C 1 line solution with explanation


  • 58
    Z

    After first elimination, all the numbers left are even numbers.
    Divide by 2, we get a continuous new sequence from 1 to n / 2.
    For this sequence we start from right to left as the first elimination.
    Then the original result should be two times the mirroring result of lastRemaining(n / 2).

    int lastRemaining(int n) {
        return n == 1 ? 1 : 2 * (1 + n / 2 - lastRemaining(n / 2));
    }
    

  • 5
    S

    Great answer. In fact, we can prove that "ML(1...n) + MR(1...n) = 1 + n" holds for any n >= 2, where ML(1...n) means removing elements from left to right first and MR(1...n) means removing elements from right to left first.


  • 1

    really like it :DDD


  • 0
    P

    Could you explain the meaning of (1 + n / 2 - lastRemaining(n / 2))?

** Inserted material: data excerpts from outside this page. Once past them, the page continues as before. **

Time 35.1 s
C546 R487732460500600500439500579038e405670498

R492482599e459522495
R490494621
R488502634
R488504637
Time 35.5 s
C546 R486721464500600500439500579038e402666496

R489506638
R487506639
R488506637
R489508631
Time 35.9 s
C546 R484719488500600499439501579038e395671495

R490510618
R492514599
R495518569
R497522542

Thank you very much.


  • 14
    Z

    @pkuzw Actually you can refer to @storypku 's answer on the 1st floor. It's called mirroring. Given a sequence 1, 2, 3,...N, first we can easily know that 1 and N are mirrored by the middle of this sequence, and it holds for (2, N-1), (3, N-2) and so on. Sum of them are all N+1.

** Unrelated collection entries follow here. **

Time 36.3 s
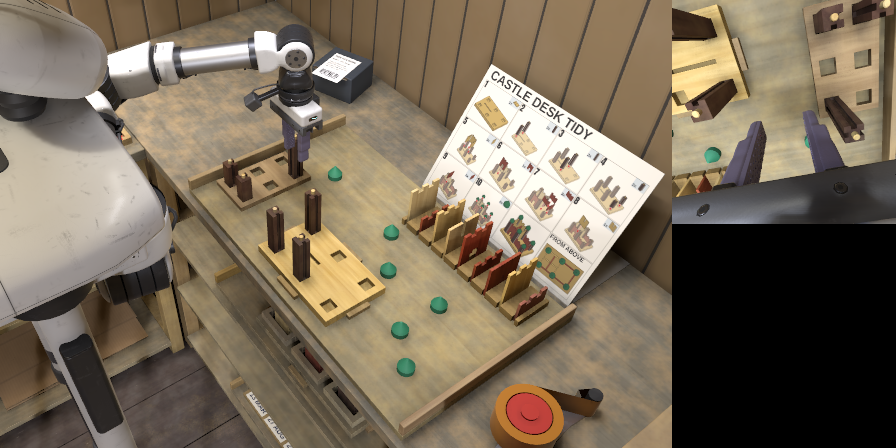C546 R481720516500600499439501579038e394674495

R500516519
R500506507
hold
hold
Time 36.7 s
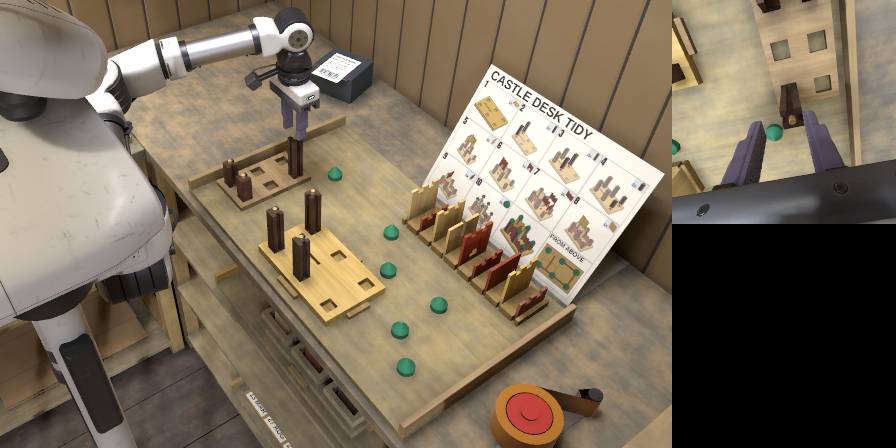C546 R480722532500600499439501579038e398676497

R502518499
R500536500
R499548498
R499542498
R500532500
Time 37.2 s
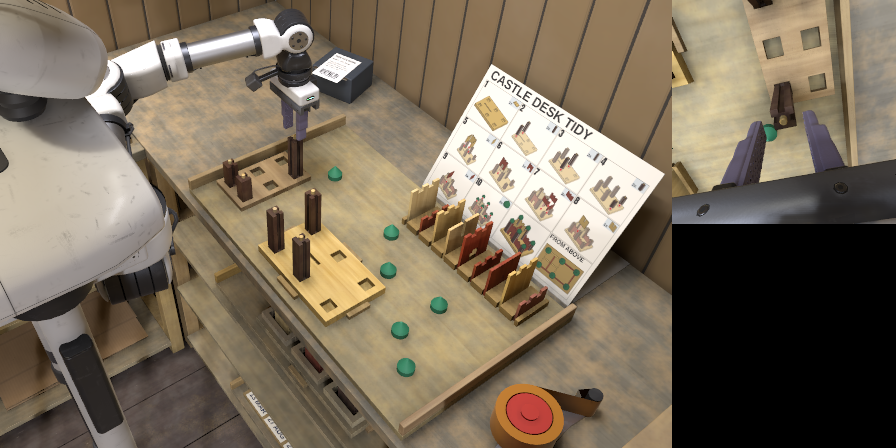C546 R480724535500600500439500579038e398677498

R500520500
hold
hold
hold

    Then we come to the problem, suppose we have two rules: (1) the first elimination starts from the left side; (2) the first elimination starts from the right side. We follow the same elimination rules it's just the starting point is mirrored by the center. So we have:

    lastRemaining(n) + EliminateFromRightFirst(n) = n + 1;
    <=> lastRemaining(n/2) + EliminateFromRightFirst(n/2) = n/2 + 1;
    <=> EliminateFromRightFirst(n/2) = 1 + n/2 - lastRemaining(n/2);

    For the original sequence 1,2,3,...,n, after first elimination from left side, we have a new sequence 2,4,6,...,(n-1 or n). The new sequence consists of even numbers. Then actually it is 2 * (1, 2, 3, ..., n/2), in which the elimination for the (1, 2, 3, ... n/2) now starts from the right side. It is exactly EliminateFromRightFirst(n/2).


  • 0

    Same idea.

    The key point here is calculate what''s the index of the final remaining number (given the numbers indexed from 1 to n) instead of the number.


  • 0
    R

    Very brilliant solution. Thanks


  • 0
    T

    Marvelous Solution!!!


  • 0
    X

    @zhangyiwei 's solution is great and the core idea is to find that ML(1..n) + MR(1..n) = 1 + n which is mentioned by @storypku.
    Here I gave a simple proof of the equation if it can help.
    Suppoese ML(1...n) = r;
    We can replace each element in array 1...n by newValue = (n + 1) - oldValue to get a new array n...1;
    Then we can easily find the result of MR(n...1) = r also;
    Consider the the location of r in array n...1, it should be the same with the location of the result of MR(1...n) since following the same elimination rule;
    Then the corresponding value of r in array 1...n should be (n + 1) - r, which gives the result of MR(1...n).
    This proves ML(1..n) + MR(1..n) = 1 + n


  • 0
    A

    Although the space complexity is O(logn), the thinking is genius!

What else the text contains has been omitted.